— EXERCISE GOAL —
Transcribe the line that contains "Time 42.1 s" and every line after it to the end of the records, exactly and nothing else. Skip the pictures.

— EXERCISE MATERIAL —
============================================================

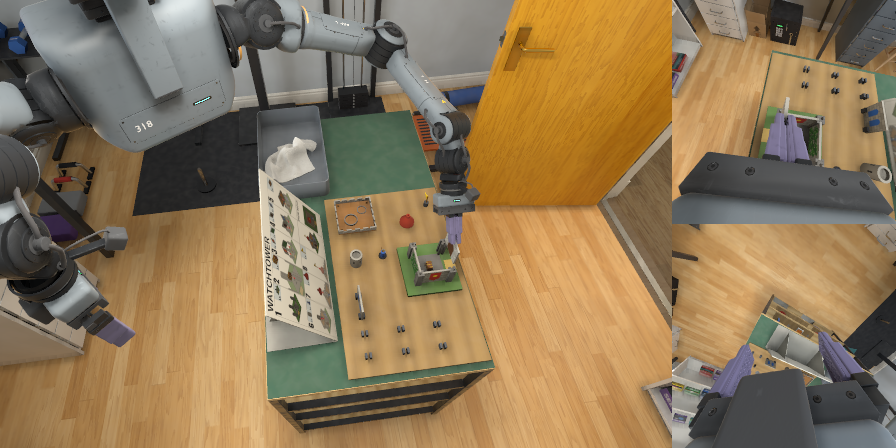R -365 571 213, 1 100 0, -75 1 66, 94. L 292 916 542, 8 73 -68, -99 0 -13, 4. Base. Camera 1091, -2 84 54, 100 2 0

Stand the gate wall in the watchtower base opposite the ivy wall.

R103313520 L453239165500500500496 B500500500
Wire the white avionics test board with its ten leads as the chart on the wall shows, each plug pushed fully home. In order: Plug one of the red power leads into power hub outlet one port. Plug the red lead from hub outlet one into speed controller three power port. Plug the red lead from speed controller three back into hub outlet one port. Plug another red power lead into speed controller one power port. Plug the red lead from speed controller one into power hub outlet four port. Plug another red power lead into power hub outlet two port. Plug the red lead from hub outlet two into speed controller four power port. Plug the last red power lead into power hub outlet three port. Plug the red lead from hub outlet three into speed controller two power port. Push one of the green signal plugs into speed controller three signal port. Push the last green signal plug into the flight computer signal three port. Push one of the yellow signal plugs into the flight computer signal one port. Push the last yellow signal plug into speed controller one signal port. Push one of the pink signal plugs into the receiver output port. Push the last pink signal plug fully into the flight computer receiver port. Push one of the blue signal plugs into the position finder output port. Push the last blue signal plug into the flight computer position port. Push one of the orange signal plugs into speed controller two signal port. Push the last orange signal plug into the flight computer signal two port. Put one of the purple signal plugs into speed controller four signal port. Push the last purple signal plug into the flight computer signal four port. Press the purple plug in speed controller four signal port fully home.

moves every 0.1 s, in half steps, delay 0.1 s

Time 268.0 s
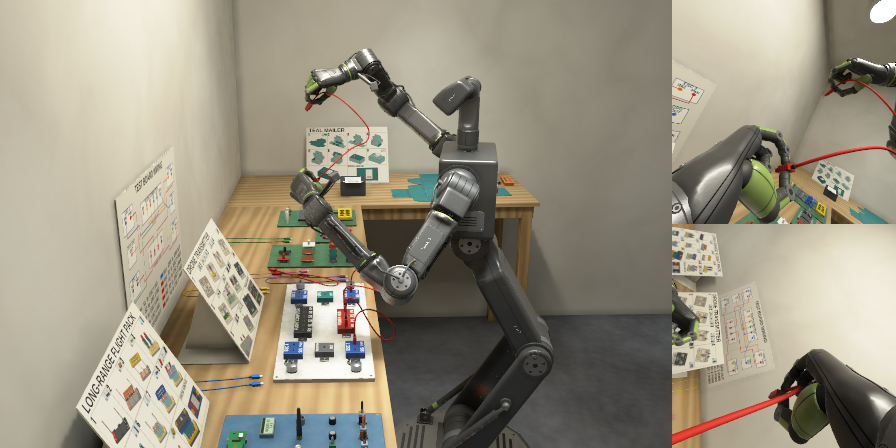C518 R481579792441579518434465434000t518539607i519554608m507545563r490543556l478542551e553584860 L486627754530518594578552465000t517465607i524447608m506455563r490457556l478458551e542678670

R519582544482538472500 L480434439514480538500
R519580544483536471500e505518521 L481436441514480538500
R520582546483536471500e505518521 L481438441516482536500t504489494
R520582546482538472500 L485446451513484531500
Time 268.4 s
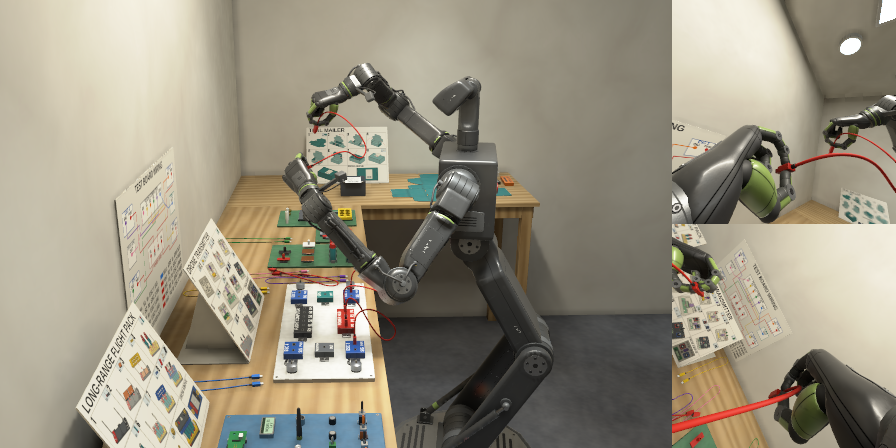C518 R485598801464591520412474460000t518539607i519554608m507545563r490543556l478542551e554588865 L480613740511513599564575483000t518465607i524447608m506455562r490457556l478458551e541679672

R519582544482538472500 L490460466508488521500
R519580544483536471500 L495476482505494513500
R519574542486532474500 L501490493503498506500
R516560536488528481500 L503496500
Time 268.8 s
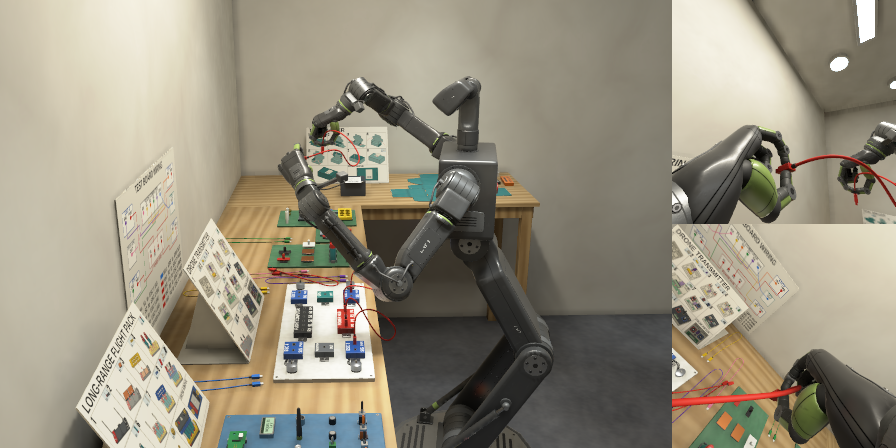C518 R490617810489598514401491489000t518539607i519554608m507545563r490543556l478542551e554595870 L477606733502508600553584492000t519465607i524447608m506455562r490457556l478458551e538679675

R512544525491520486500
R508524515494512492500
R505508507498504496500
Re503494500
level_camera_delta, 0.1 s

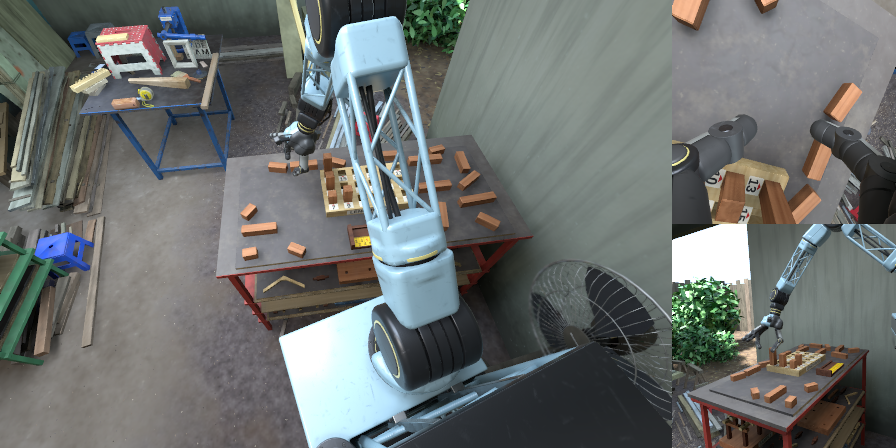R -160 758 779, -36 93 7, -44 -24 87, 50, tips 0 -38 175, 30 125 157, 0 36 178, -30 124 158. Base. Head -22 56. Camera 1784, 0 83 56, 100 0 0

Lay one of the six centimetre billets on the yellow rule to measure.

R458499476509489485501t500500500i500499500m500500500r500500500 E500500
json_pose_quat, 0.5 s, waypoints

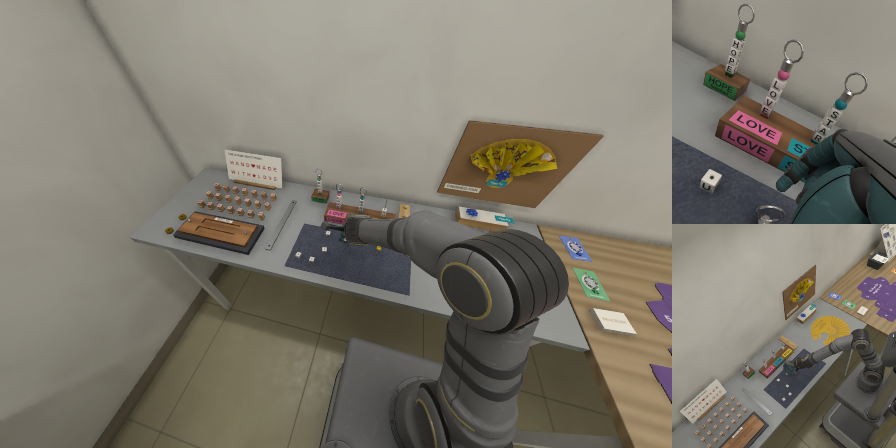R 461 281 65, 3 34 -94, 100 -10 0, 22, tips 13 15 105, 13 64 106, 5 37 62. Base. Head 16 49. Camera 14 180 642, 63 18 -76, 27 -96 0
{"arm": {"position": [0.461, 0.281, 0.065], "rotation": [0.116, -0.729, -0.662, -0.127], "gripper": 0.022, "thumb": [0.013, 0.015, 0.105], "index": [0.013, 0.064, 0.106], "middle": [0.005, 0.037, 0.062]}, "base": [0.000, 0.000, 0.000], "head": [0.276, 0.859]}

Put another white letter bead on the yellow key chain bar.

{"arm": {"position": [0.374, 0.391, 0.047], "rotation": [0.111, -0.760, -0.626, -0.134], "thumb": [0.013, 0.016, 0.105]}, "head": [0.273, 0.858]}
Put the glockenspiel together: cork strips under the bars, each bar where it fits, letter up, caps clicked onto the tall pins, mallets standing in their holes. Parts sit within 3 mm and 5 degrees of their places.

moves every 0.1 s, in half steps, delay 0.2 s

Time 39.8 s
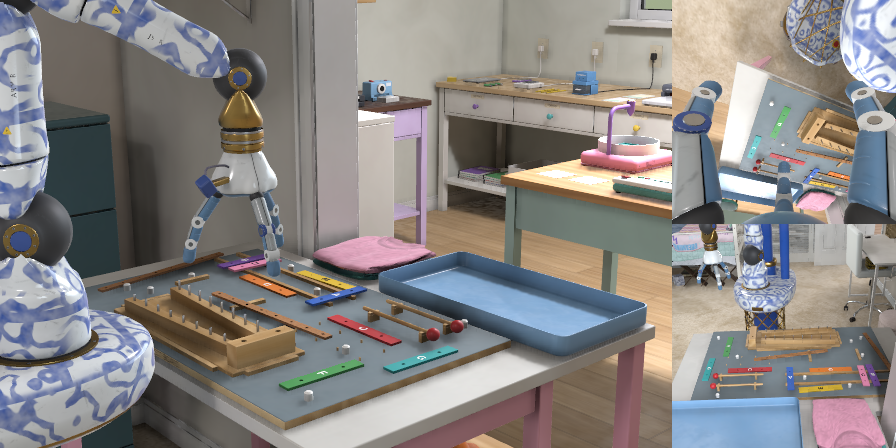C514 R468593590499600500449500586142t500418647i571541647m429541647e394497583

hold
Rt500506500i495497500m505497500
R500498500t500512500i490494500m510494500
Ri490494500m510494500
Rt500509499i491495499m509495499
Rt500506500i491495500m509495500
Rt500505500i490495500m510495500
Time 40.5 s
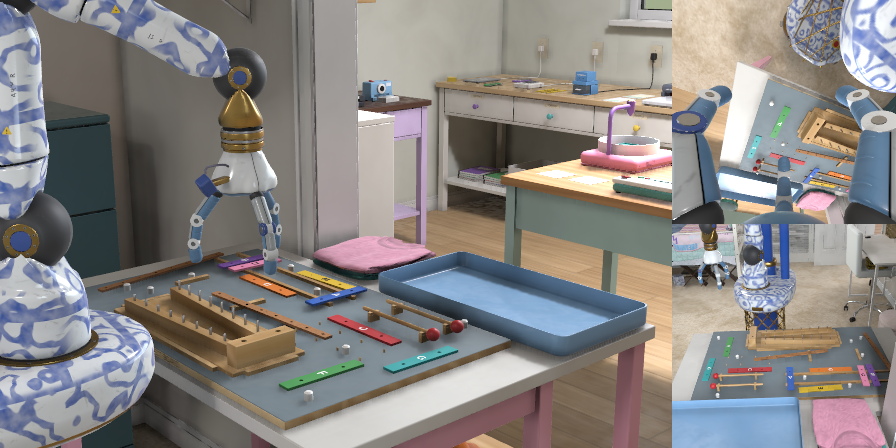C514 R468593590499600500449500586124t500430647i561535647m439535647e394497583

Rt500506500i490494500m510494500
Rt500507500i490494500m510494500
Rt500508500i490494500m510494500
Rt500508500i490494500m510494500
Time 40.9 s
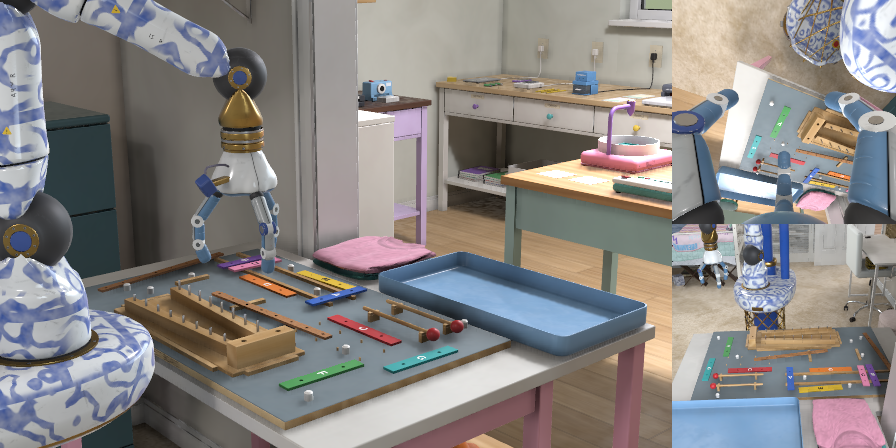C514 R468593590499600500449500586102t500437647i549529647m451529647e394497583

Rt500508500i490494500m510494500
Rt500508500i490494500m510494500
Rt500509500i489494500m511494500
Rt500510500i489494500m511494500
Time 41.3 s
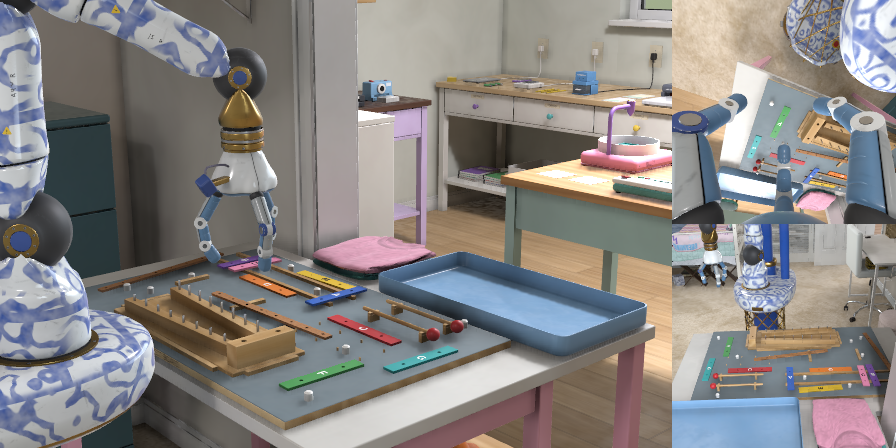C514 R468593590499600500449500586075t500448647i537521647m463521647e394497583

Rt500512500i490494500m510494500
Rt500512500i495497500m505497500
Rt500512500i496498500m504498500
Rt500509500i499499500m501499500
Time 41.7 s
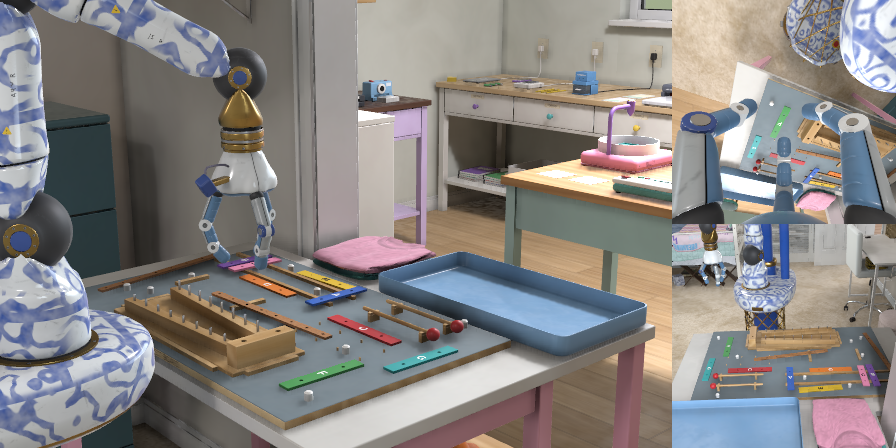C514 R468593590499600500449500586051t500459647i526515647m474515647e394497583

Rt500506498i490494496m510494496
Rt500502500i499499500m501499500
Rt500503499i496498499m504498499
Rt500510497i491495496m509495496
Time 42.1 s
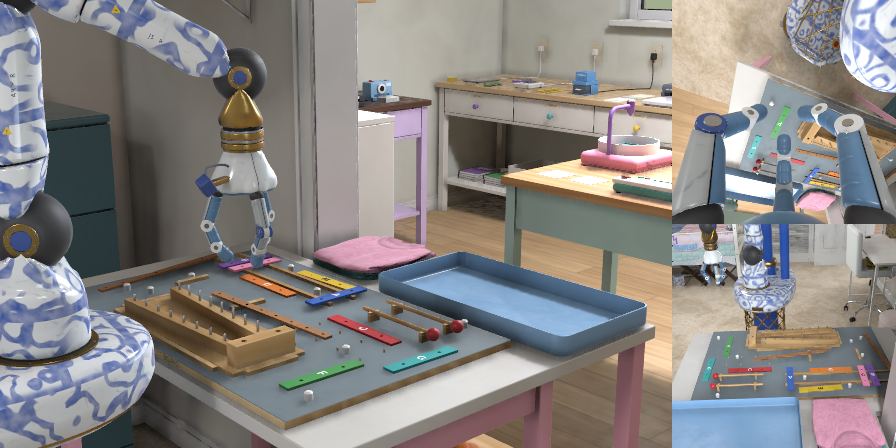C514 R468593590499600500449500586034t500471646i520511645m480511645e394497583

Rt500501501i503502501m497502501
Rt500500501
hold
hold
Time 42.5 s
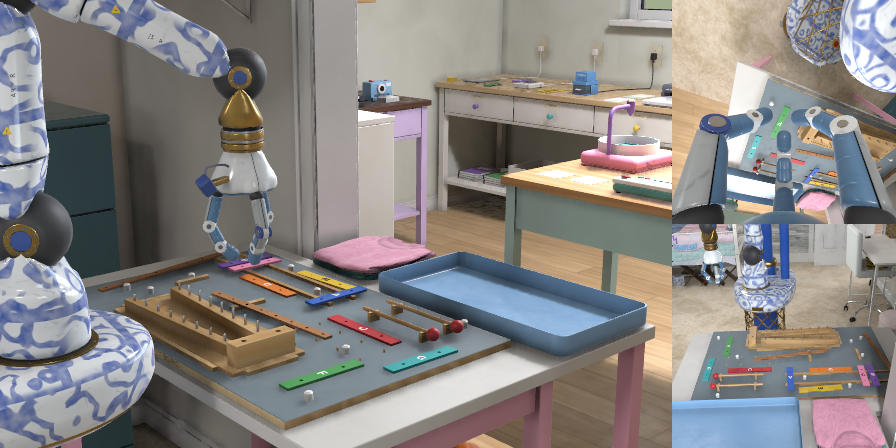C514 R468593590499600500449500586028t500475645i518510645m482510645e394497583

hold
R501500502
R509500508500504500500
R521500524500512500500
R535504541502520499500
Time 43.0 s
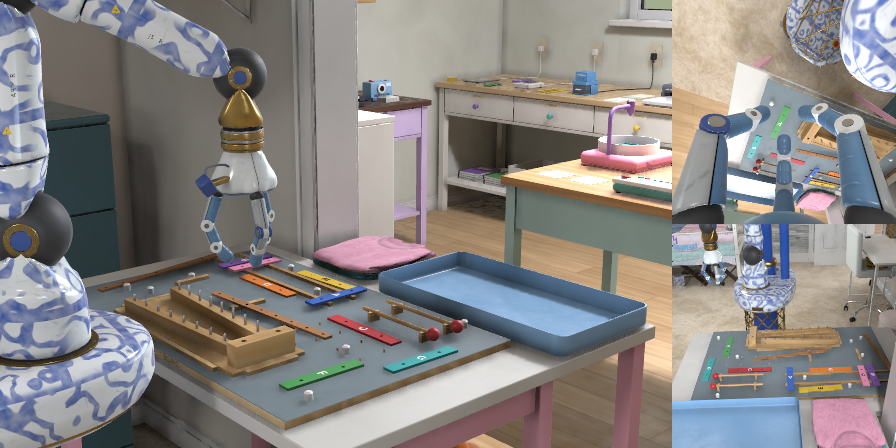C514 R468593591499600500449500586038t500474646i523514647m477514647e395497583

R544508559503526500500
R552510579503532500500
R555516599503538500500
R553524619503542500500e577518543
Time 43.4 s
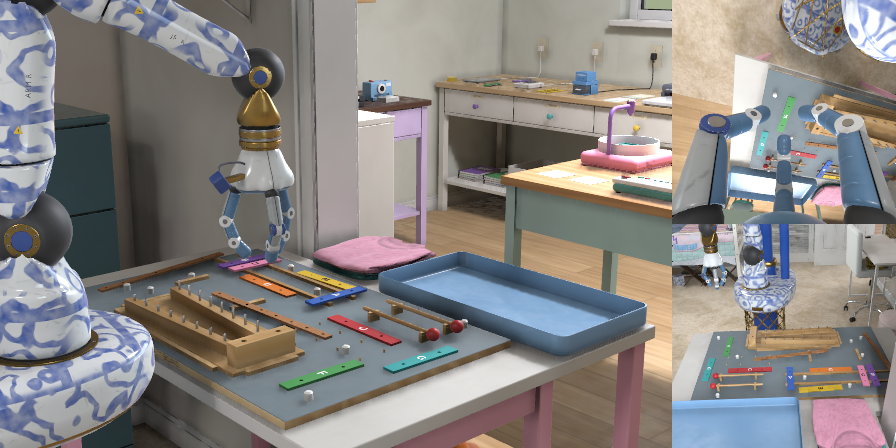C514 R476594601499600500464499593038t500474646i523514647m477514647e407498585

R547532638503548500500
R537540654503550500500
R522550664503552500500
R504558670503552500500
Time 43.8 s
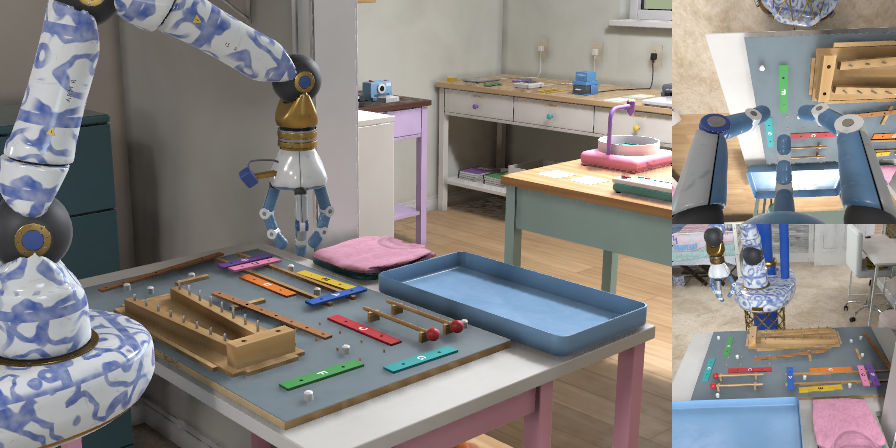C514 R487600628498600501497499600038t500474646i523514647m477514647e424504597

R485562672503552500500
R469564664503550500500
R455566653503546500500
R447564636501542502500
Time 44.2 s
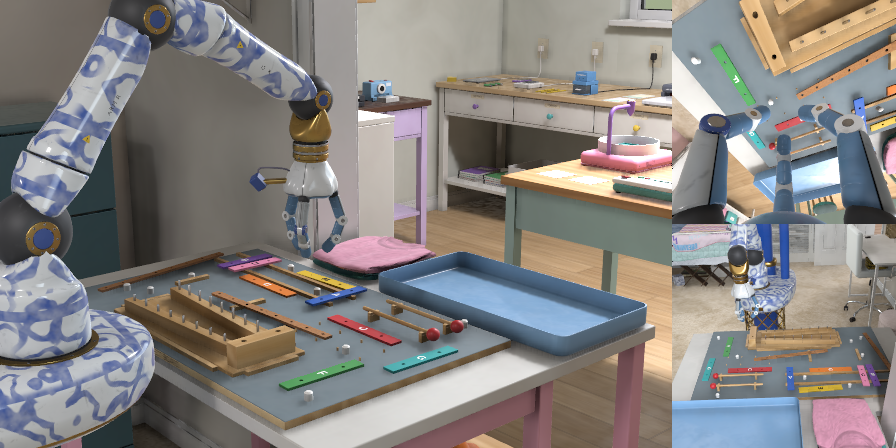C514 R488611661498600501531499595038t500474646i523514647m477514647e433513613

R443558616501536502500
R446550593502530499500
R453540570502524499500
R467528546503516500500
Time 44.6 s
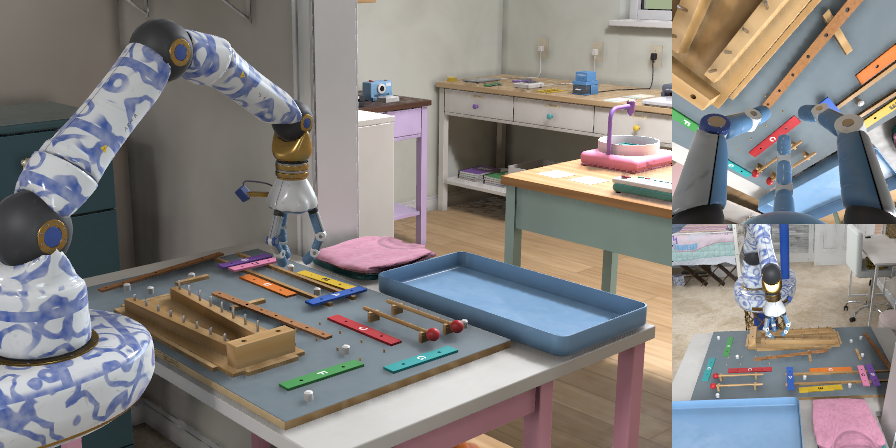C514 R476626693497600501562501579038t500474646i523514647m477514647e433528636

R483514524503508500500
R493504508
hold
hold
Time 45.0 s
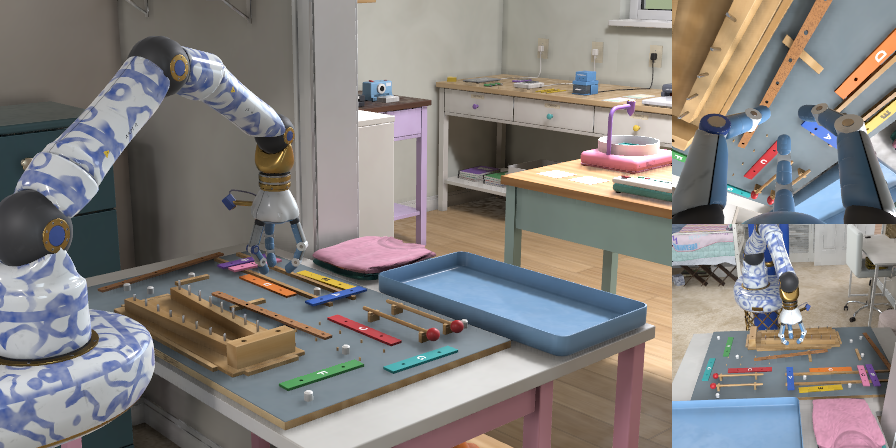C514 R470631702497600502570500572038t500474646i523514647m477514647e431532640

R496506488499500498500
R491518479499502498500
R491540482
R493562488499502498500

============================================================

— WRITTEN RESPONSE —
Time 42.1 s
C514 R468593590499600500449500586034t500471646i520511645m480511645e394497583

Rt500501501i503502501m497502501
Rt500500501
hold
hold
Time 42.5 s
C514 R468593590499600500449500586028t500475645i518510645m482510645e394497583

hold
R501500502
R509500508500504500500
R521500524500512500500
R535504541502520499500
Time 43.0 s
C514 R468593591499600500449500586038t500474646i523514647m477514647e395497583

R544508559503526500500
R552510579503532500500
R555516599503538500500
R553524619503542500500e577518543
Time 43.4 s
C514 R476594601499600500464499593038t500474646i523514647m477514647e407498585

R547532638503548500500
R537540654503550500500
R522550664503552500500
R504558670503552500500
Time 43.8 s
C514 R487600628498600501497499600038t500474646i523514647m477514647e424504597

R485562672503552500500
R469564664503550500500
R455566653503546500500
R447564636501542502500
Time 44.2 s
C514 R488611661498600501531499595038t500474646i523514647m477514647e433513613

R443558616501536502500
R446550593502530499500
R453540570502524499500
R467528546503516500500
Time 44.6 s
C514 R476626693497600501562501579038t500474646i523514647m477514647e433528636

R483514524503508500500
R493504508
hold
hold
Time 45.0 s
C514 R470631702497600502570500572038t500474646i523514647m477514647e431532640

R496506488499500498500
R491518479499502498500
R491540482
R493562488499502498500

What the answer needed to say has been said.